Friday, February 3, 2012

Smaller is Sometimes Better When it Comes to Winnipeg

When it comes to the city of Winnipeg one of the greatest hockey cities on earth, smaller is sometimes better.  Winnipeg is proving to the hockey and sports world that this small market city can be successful.  The little town that could is an awesome market for hockey. argued last year that this small market city would prove its worth to the hockey world and the NHL.  While over 60% of the season has been played and we will have to see what the future holds, the outlook in the Peg is looking bright.

The first positive sign is the play of the Winnipeg Jets.  The Jets are 24-22-6 and are only 3 points out of first place in their division and 4 points out of 8th place in the Eastern Conference.  Making the playoffs would be a huge accomplishment.

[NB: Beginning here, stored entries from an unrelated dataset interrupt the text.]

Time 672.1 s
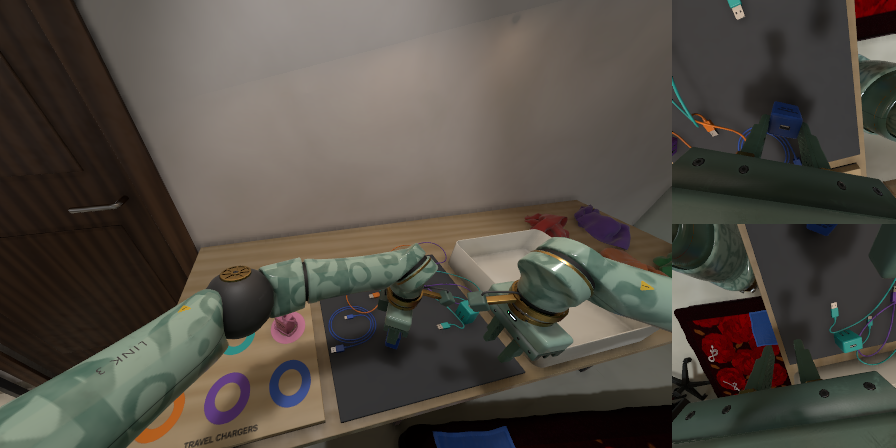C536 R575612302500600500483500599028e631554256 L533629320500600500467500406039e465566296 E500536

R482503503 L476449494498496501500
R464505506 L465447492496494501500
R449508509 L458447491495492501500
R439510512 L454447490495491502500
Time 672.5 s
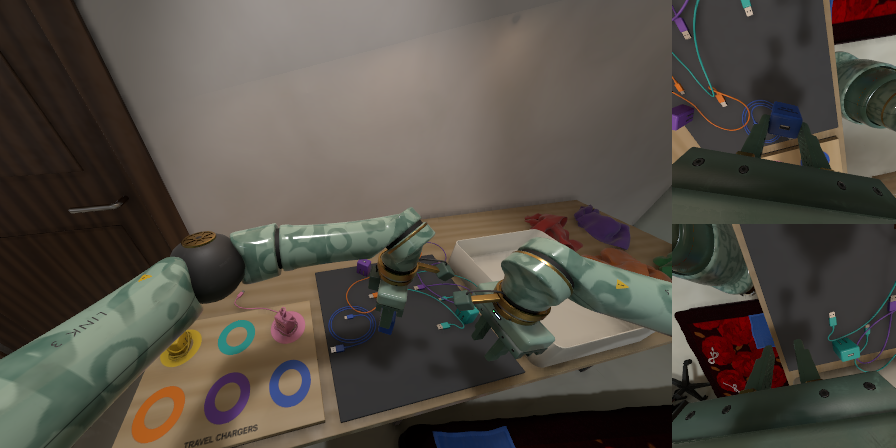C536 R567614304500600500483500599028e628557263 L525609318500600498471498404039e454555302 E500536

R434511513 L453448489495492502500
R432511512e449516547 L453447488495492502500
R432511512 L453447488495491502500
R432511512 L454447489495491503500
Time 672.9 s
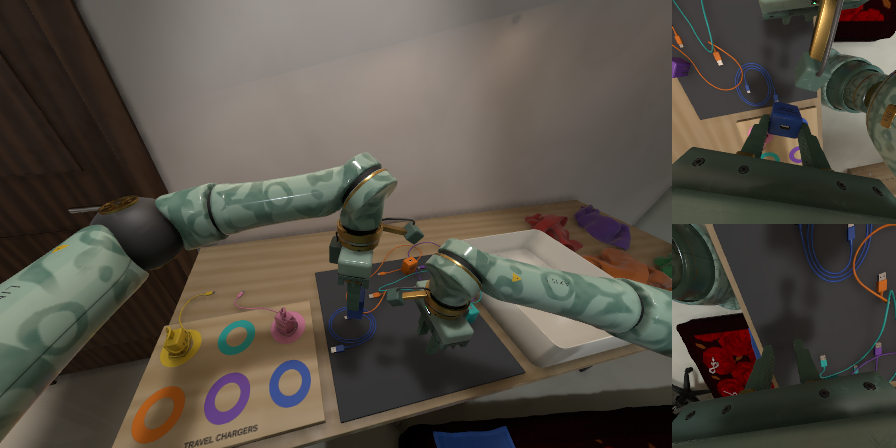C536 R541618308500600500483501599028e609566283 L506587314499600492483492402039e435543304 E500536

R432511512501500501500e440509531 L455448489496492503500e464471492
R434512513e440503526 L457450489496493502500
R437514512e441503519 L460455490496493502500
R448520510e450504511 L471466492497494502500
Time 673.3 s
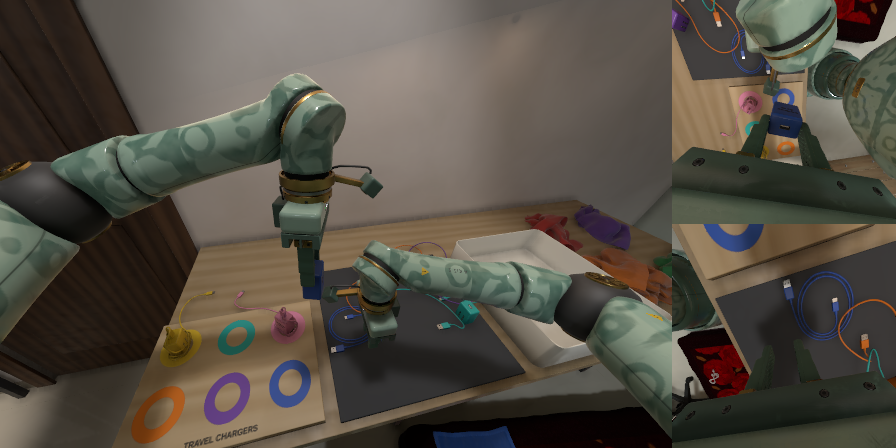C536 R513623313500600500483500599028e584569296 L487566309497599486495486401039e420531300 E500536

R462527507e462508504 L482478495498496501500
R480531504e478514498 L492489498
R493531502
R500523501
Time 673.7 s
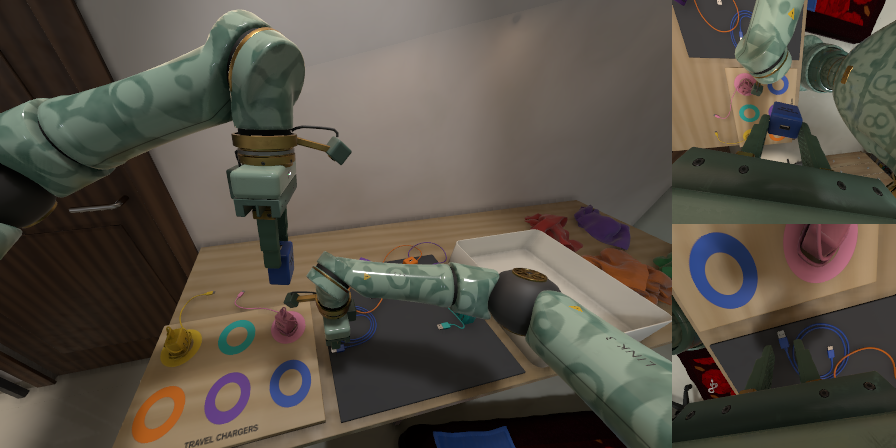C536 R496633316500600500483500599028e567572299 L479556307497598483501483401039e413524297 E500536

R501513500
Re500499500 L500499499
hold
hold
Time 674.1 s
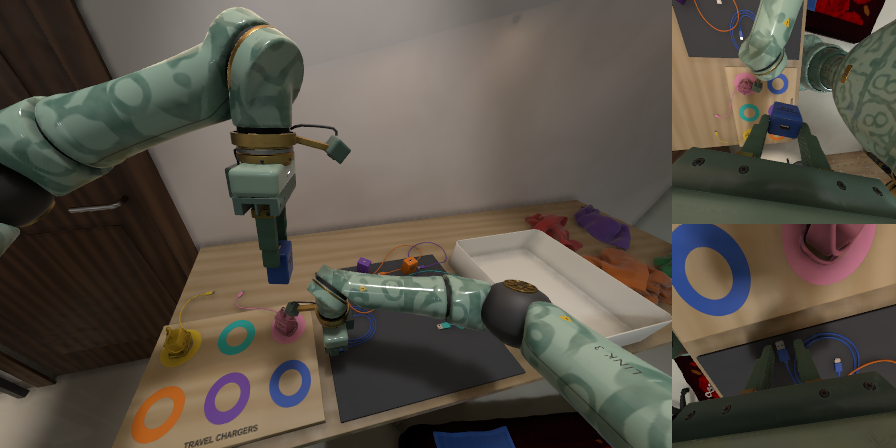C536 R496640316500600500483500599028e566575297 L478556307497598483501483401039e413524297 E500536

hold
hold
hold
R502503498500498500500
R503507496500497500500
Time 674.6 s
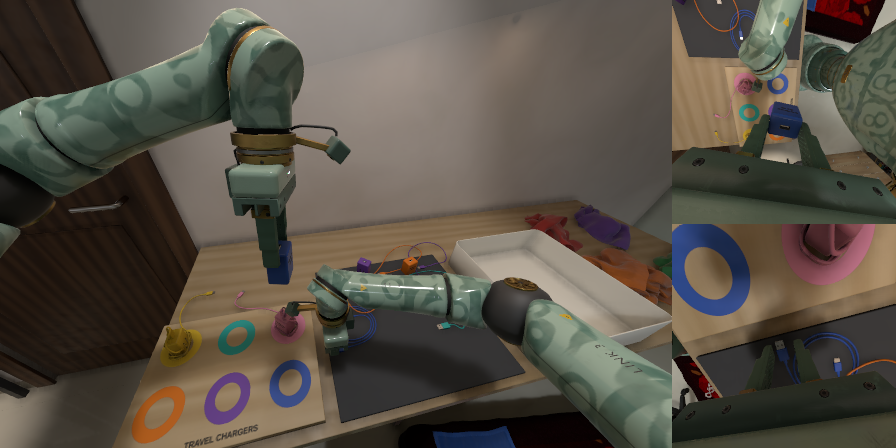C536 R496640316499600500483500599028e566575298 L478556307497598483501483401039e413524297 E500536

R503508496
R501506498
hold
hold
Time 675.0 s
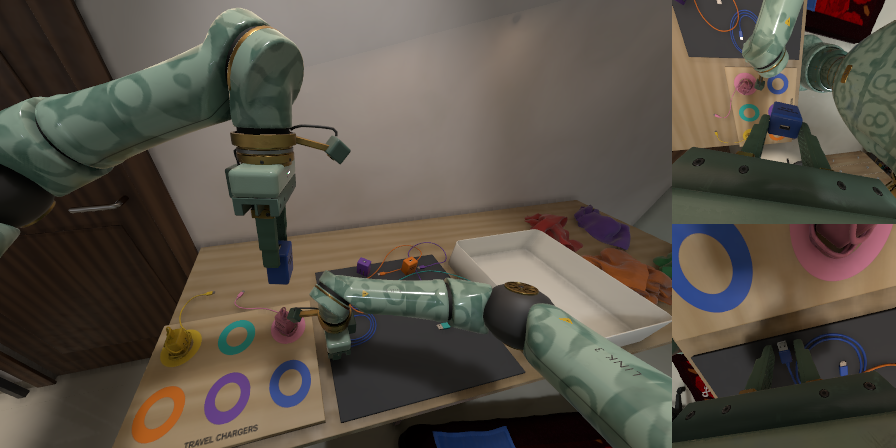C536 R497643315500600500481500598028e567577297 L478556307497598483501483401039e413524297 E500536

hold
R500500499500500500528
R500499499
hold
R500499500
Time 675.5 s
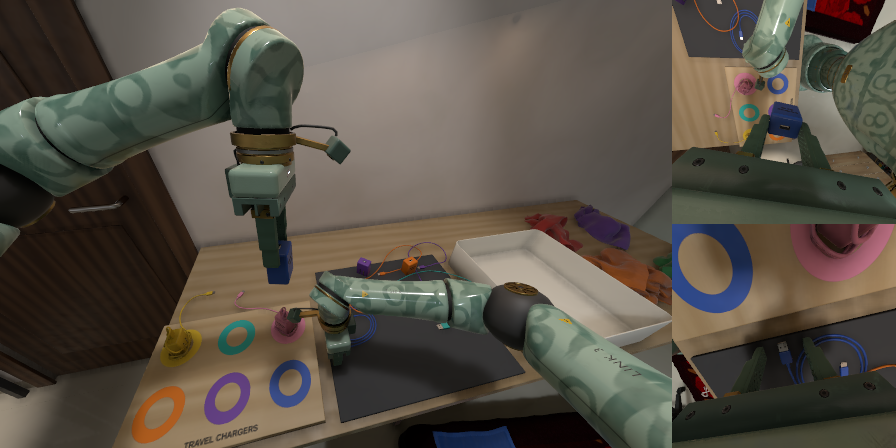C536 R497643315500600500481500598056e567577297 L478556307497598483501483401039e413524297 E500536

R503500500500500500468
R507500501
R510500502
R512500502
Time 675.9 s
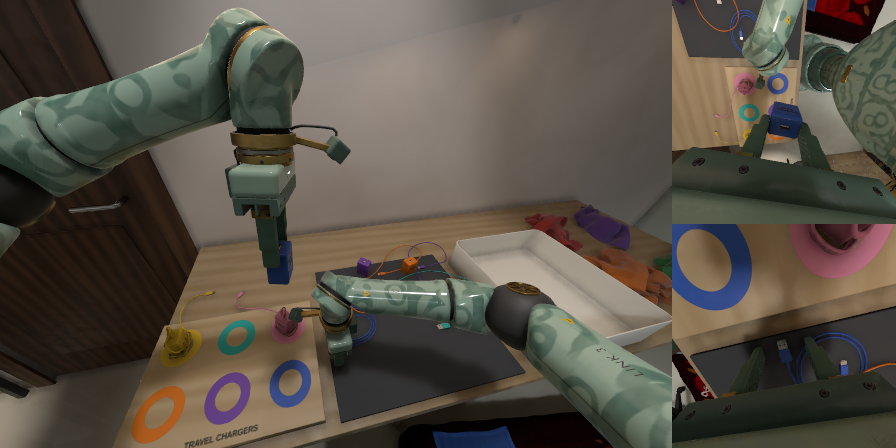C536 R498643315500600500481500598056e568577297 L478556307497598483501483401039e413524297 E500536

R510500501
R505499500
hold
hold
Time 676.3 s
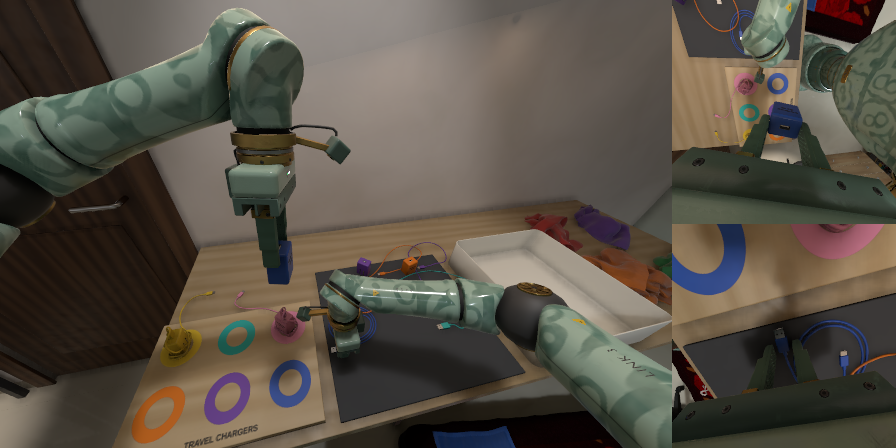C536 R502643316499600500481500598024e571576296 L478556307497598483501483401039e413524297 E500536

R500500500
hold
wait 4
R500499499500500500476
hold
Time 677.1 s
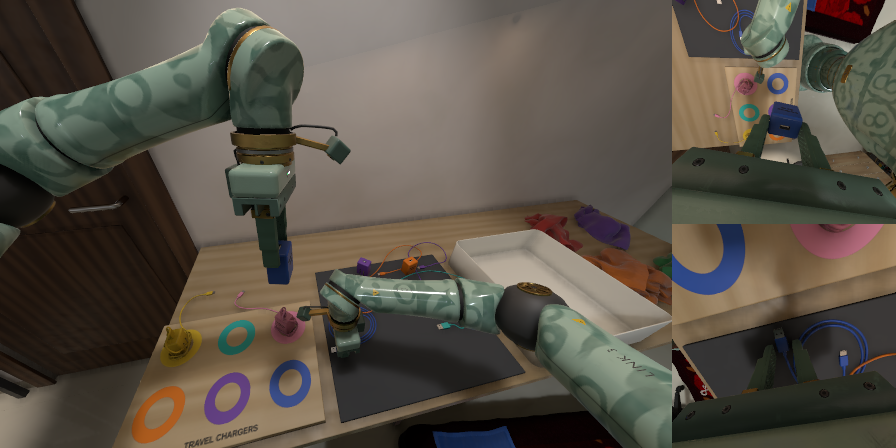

The next positive sign and one we've known since last summer is that the fan support in the city is incredible.  The Jets are sold out for the next 3 seasons.  Sprotmentary argued last year that it's better to sell out a small arena than a big barn like they had in Atlanta and one they have in Phoenix.  Winnipeg fills the small 15,000 MTS Center and the owners have maximized their profits.  While most owners will not reveal their team's finances, some sources are saying that the Jets revenues are in the top 10 to 15 in the league (Winnipeg Free Press).

The passion of Winnipeg Jets fans is great.  Every game, the Jets play to a sold out building and to fans that are out of this world.  It has to be great for the players to play in an atmosphere like Winnipeg.  The success of the team at home is due in part to the team's loyal following.

Winnipeg Jets hockey players are heroes in the city.  Not only does the team play to a full house every night, they are highly visible in the community.  The Jets are the only major North American sports team in the city.  That also has to be a great feeling for the players.  In other cities (In the USA), players would be competing for fan support and appreciation with players from 4 other major sports teams.

With the Jets being the big fish in town and hockey being part of the culture of the community in Winnipeg, it's no wonder the team can be successful.  Maybe in any other sport, the recipe for success wouldn't be as great but in Winnipeg you have the majority of the city being hockey fans and that will play into the team being financially successful.

In Winnipeg's case, smaller is better.  Their is an intimacy between the team and the community. With Winnipeg fighting for the playoffs, that intimacy and bond will continue.  The future in Winnipeg is bright.  Winnipeg will continue to be a poster child for the small Canadian city that can be a successful NHL city.